History

Netherlands
- Name: Cornelis Drebbel
- Namesake: Cornelis Drebbel
- Operator: Royal Netherlands Navy
- Builder: Shipyard Voorwaarts, Hoogezand
- Laid down: 18 May 1970
- Launched: 19 November 1970
- Commissioned: 30 November 1971

General characteristics
- Type: Accommodation ship
- Displacement: 775 t (763 long tons)
- Length: 68.6 m (225 ft 1 in)
- Beam: 12.6 m (41 ft 4 in)
- Draught: 1.2 m (3 ft 11 in)

= HNLMS Cornelis Drebbel (A886) =

Dutch accommodation ship

HNLMS Cornelis Drebbel (A886) was a accommodation ship of the Royal Netherlands Navy (RNN). The ship was built in the Netherlands and replaced the former Cornelis Drebbel, which was also a accommodation ship of the RNN.

==Design and construction==
Cornelis Drebbel was built at the shipyard Voorwaarts in Hoogezand. The ship was laid down on 18 May 1970, launched on 19 November 1970 and commissioned into the Royal Netherlands Navy (RNN) on 30 November 1971. The construction of Cornelis Drebbel is estimated to have cost a total of around 3 million Dutch guilders. The ship replaced the former Cornelis Drebbel, which was also a accommodation ship of the RNN.
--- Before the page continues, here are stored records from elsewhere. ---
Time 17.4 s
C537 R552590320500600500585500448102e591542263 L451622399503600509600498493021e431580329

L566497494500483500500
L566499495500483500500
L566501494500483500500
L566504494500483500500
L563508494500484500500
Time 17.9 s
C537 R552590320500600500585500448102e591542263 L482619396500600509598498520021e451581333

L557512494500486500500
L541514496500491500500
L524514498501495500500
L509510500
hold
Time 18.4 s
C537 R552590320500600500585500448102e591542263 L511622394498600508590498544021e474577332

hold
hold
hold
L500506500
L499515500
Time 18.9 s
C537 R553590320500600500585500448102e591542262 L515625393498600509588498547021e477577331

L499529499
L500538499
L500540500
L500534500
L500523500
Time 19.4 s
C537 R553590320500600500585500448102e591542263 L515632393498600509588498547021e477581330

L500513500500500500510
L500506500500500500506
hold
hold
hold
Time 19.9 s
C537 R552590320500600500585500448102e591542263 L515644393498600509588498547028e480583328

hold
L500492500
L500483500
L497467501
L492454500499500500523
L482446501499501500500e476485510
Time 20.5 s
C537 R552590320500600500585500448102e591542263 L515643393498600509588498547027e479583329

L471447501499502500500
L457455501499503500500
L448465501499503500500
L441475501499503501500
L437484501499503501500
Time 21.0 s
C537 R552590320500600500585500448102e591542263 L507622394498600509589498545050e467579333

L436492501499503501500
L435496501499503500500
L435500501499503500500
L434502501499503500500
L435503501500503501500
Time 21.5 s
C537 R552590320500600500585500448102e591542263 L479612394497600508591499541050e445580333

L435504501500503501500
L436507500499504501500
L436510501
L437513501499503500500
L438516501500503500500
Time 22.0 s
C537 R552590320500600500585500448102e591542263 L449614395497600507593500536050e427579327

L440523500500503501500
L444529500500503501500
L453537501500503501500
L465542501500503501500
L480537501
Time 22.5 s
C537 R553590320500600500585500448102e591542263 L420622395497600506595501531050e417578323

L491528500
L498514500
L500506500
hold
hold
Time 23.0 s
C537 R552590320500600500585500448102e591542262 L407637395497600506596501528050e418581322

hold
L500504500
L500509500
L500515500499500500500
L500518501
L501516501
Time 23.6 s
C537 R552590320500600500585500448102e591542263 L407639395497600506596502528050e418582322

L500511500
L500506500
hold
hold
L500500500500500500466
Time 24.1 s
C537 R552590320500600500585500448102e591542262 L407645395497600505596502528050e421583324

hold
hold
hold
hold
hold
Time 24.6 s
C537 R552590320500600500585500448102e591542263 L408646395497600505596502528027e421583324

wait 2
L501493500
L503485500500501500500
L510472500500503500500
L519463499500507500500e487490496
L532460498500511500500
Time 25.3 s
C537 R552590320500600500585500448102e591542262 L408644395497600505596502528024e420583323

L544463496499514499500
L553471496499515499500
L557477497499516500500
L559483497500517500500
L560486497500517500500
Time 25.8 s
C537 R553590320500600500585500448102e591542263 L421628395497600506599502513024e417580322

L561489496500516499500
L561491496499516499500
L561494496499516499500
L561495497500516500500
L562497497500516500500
Cornelis Drebbel could accommodate 201 people and resembled a floating three story apartment building.

==Service history==
After being commissioned Cornelis Drebbel was towed to Rotterdam. There the ship provided accommodation to Dutch navy personnel who served on navy ships that were being repaired at shipyards in Rotterdam.

On 26 August 1978 Cornelis Drebbel was moved from the shipyard of Wilton-Fijenoord in Schiedam to the shipyard of Rotterdamsche Droogdok Maatschappij in Rotterdam.